Dissolving Samsara
In the teachings of the Great Perfection there is the concept of lhundrup, spontaneous perfection or spontaneous presence, that characterizes all phenomena, including happiness and suffering.
Whatever arises in experience is perfect just as it is.
All phenomena are a manifestation of the five pure elemental lights and from the five lights all the qualities of nirvana ceaselessly manifest.
It is only because we are trapped in erroneous dualistic views that we engage in an ultimately false struggle with experience.
We only need to wake—like from a dream—for it to end, and when it does, we realize that it was never real. But until we awaken, we suffer.
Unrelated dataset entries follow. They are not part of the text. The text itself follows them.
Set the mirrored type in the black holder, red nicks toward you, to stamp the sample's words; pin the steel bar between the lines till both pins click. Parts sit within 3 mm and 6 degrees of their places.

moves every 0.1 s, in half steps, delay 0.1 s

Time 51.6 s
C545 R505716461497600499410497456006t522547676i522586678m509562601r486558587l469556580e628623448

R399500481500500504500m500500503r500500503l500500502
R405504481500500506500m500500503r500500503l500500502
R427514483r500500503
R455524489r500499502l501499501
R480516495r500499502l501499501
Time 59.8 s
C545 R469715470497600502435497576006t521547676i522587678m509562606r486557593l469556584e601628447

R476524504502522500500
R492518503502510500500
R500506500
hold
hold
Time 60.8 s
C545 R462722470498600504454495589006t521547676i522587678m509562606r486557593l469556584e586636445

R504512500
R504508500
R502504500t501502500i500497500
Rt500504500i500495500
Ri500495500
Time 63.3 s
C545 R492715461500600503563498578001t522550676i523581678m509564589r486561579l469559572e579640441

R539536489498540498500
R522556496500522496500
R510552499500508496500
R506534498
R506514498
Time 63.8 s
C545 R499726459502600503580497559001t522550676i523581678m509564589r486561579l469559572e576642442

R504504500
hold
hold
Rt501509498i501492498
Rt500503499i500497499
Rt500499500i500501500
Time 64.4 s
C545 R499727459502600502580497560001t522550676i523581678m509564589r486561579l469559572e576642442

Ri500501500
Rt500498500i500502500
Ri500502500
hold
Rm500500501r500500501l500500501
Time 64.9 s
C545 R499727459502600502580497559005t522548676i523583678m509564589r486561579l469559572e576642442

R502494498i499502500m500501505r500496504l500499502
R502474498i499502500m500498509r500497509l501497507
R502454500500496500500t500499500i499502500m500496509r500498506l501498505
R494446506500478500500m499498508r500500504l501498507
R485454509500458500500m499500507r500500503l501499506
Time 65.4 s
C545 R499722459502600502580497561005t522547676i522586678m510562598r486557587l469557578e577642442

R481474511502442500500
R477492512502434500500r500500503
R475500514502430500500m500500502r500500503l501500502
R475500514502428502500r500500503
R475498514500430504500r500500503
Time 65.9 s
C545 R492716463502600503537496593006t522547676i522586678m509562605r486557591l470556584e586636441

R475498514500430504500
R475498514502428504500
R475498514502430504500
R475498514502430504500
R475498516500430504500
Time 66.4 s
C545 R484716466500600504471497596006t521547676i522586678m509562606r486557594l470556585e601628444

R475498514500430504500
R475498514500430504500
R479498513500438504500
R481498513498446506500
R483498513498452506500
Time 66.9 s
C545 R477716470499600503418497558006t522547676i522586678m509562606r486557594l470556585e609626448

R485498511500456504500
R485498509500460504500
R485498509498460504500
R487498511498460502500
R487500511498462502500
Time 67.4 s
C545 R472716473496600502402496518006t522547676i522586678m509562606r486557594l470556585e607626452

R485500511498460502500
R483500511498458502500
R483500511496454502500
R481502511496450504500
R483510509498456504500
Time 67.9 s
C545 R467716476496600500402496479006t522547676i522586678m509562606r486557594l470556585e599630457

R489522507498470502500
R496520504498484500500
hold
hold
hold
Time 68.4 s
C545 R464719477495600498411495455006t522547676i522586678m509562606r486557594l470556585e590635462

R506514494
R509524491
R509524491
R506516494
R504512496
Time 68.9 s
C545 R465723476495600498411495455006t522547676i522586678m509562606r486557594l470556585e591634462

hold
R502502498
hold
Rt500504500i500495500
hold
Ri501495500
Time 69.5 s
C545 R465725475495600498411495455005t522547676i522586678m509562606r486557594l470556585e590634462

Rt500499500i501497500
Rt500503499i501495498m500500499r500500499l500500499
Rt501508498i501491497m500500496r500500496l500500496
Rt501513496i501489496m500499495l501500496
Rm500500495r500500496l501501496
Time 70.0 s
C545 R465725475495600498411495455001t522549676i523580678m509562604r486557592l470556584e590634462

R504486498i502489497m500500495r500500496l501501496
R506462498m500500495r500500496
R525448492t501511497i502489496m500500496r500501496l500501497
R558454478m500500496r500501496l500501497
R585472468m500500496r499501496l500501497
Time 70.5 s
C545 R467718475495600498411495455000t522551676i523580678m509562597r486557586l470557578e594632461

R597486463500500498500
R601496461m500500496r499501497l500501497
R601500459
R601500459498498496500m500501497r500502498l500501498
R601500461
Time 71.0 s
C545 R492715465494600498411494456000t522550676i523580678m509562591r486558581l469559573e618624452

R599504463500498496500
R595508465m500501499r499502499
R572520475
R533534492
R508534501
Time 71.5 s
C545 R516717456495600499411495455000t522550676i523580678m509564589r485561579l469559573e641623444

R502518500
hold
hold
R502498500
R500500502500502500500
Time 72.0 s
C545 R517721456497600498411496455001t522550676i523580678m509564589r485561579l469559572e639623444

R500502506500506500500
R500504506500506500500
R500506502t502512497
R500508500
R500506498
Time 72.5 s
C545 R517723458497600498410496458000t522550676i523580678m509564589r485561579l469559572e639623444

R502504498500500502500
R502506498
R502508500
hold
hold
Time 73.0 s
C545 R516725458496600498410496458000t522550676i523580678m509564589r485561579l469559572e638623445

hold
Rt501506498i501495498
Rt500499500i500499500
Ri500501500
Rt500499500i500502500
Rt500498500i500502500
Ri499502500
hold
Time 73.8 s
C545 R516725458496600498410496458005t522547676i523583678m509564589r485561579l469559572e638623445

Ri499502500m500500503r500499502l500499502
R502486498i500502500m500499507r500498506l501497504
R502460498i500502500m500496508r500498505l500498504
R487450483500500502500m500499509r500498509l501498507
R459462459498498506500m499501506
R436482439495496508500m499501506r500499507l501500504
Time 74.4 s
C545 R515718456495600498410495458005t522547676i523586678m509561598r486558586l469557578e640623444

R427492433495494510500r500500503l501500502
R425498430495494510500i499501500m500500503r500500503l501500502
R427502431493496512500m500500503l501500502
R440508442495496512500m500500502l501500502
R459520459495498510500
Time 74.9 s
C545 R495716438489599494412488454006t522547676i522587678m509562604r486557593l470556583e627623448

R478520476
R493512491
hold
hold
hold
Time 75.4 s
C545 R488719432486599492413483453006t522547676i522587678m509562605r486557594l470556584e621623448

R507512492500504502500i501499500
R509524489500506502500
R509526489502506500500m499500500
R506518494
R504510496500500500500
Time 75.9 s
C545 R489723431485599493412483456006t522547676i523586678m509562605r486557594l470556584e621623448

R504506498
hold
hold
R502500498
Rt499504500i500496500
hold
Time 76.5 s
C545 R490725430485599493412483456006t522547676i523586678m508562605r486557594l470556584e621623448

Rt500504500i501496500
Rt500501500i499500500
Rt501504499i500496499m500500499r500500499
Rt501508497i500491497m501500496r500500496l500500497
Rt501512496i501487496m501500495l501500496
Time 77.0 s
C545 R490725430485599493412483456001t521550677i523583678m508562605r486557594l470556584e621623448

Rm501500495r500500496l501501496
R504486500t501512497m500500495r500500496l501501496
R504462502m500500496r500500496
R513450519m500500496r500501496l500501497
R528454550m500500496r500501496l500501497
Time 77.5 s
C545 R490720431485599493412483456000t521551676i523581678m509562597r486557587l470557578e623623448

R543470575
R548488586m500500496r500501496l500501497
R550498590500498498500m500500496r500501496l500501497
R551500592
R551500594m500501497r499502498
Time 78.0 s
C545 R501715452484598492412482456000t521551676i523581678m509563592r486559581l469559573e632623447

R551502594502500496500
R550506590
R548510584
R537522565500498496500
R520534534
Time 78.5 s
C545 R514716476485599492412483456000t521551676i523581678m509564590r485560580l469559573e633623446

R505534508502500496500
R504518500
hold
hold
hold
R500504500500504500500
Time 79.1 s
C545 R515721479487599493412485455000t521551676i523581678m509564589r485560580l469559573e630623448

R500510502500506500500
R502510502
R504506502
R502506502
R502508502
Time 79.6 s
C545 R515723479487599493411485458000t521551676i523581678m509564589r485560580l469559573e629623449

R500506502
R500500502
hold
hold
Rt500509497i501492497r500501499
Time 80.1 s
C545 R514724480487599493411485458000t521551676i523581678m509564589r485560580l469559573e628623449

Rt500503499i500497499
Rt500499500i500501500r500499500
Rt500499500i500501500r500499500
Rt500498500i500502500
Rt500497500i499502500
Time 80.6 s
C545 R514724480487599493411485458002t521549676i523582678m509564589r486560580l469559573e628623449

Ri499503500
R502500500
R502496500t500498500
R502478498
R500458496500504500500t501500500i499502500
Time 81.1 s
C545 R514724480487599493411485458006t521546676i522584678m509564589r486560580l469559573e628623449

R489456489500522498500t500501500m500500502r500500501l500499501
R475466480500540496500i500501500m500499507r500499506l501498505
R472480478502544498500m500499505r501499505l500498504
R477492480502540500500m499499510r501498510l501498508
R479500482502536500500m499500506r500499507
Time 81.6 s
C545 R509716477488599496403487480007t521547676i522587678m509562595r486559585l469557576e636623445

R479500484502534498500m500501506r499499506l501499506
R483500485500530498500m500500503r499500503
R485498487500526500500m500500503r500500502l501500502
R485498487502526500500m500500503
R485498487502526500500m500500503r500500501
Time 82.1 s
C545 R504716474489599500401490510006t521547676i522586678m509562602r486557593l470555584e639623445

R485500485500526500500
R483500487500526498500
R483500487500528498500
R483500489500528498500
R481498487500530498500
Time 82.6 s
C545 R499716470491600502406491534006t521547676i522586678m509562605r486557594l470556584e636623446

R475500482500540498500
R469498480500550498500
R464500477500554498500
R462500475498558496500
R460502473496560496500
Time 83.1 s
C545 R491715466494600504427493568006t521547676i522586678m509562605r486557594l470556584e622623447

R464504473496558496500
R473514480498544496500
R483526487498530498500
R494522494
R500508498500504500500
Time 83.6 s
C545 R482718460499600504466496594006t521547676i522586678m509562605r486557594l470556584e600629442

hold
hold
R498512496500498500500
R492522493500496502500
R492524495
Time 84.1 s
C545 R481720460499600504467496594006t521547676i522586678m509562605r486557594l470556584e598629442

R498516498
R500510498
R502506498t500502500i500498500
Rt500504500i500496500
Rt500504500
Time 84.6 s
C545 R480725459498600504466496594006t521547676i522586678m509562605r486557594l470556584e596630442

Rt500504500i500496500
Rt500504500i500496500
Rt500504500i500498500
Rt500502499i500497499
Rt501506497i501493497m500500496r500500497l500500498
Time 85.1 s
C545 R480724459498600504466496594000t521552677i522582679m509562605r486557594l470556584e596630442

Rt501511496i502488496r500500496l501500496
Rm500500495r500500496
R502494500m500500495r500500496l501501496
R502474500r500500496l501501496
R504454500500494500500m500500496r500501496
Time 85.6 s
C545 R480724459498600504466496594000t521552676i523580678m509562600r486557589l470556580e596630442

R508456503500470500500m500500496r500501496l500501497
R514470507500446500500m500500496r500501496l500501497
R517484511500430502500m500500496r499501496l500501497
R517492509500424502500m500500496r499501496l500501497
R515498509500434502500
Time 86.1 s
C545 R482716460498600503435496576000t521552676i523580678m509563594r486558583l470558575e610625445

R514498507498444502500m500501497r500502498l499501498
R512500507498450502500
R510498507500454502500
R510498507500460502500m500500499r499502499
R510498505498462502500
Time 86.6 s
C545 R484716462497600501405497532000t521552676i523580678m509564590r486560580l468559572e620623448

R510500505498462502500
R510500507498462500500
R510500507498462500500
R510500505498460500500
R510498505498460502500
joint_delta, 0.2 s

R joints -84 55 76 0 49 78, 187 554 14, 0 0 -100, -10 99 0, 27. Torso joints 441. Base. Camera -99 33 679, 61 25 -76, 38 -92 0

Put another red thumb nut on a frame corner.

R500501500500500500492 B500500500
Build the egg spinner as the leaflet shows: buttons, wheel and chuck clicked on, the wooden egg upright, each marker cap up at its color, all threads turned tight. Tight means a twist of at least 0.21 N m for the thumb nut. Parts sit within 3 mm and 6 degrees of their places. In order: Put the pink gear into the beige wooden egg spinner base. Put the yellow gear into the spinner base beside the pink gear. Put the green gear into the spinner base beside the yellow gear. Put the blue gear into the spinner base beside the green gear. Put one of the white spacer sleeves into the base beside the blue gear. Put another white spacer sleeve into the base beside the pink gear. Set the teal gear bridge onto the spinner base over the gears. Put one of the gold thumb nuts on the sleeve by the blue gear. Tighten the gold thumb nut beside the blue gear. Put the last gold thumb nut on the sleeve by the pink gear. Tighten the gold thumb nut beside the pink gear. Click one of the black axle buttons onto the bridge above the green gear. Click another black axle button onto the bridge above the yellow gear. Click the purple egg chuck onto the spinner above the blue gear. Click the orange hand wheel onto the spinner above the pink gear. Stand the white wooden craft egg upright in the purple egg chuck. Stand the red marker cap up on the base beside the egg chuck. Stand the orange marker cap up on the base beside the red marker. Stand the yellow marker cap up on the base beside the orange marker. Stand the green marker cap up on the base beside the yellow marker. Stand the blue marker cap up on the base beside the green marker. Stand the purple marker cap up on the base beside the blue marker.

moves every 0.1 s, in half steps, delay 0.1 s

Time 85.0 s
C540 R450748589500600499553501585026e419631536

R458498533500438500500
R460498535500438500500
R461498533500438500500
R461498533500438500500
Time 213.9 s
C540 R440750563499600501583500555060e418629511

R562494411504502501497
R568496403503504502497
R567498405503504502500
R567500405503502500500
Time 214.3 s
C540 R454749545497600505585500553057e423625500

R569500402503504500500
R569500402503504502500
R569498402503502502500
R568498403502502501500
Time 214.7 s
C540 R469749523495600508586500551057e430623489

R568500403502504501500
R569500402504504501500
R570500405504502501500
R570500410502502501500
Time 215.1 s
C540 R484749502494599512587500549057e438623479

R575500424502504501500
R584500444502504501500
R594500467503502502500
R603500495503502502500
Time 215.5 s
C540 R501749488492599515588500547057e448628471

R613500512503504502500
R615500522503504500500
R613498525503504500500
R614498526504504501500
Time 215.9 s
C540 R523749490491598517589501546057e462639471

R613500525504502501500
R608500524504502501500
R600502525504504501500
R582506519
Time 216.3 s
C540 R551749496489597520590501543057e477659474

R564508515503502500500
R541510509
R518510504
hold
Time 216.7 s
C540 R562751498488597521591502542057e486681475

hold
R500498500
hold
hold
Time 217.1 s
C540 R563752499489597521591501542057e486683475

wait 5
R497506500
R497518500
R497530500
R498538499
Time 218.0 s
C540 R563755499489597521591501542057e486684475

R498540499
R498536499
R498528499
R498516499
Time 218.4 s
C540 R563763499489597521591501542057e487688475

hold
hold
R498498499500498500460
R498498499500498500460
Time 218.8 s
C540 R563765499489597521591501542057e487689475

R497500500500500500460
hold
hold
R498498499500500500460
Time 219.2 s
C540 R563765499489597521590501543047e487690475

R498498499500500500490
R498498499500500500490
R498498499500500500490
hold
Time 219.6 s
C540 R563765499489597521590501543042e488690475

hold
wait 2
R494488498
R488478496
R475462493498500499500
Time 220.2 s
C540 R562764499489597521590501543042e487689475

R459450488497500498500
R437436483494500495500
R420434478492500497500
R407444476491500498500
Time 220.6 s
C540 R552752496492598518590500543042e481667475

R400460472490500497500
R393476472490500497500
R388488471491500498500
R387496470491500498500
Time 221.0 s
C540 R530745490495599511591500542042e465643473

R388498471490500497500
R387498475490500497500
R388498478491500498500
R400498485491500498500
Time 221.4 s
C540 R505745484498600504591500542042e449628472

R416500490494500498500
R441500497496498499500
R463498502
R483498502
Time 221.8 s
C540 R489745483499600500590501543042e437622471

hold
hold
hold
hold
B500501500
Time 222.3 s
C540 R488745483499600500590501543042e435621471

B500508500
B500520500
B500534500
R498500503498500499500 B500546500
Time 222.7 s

The world we experience, the world we perceive and think we know, has developed over time. We have substantialized it, made it concrete and distinctive, a dualistic world of “you and me.”
Internal obscurations in the moving mind have resulted in apparently negative external phenomena; reactions to apparently external phenomena have reinforced internal obscurations.
As we abide in the nature of mind, dissolving experience again and again into pure luminosity, experience eventually becomes a flow of light rather than solid forms, pure sound rather than noise or positive and negative speech, pure being rather than separate things and entities.
The clarity and purity of the nature of mind result in apparently pure external phenomena.
And the experience of that pure luminosity further stabilizes the practitioner in the nature of mind. This is the best way to balance the elements.